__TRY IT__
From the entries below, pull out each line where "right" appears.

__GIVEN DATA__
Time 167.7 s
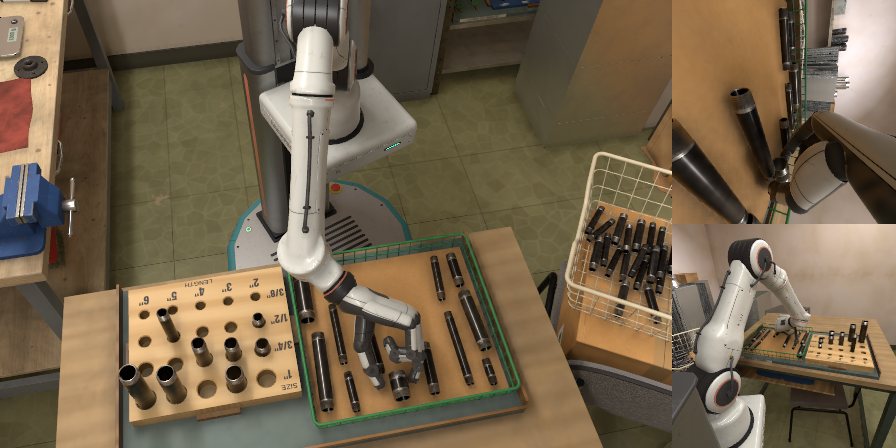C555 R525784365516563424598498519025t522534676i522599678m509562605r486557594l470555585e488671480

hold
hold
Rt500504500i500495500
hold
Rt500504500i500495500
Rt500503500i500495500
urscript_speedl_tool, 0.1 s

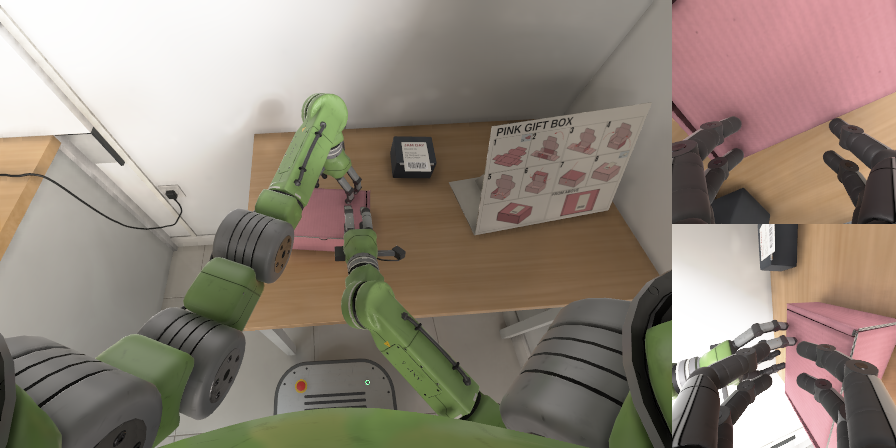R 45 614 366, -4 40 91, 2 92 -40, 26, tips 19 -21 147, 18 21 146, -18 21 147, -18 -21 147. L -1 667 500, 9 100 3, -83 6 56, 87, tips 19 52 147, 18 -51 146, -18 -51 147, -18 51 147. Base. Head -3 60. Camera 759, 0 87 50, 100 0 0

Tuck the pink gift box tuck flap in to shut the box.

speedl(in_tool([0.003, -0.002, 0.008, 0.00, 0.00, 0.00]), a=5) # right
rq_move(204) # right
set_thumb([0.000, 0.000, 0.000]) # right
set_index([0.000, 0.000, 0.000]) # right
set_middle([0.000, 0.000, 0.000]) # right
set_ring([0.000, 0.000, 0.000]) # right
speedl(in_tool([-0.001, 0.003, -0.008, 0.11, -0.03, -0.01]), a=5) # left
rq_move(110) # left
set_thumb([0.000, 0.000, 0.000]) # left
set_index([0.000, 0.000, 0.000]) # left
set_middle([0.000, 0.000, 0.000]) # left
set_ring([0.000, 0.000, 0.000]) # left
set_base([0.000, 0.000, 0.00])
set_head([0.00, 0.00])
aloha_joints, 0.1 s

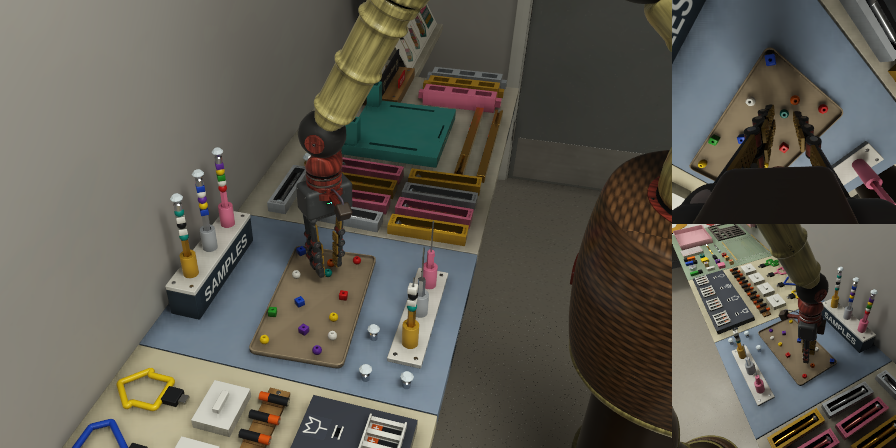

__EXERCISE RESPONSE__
speedl(in_tool([0.003, -0.002, 0.008, 0.00, 0.00, 0.00]), a=5) # right
rq_move(204) # right
set_thumb([0.000, 0.000, 0.000]) # right
set_index([0.000, 0.000, 0.000]) # right
set_middle([0.000, 0.000, 0.000]) # right
set_ring([0.000, 0.000, 0.000]) # right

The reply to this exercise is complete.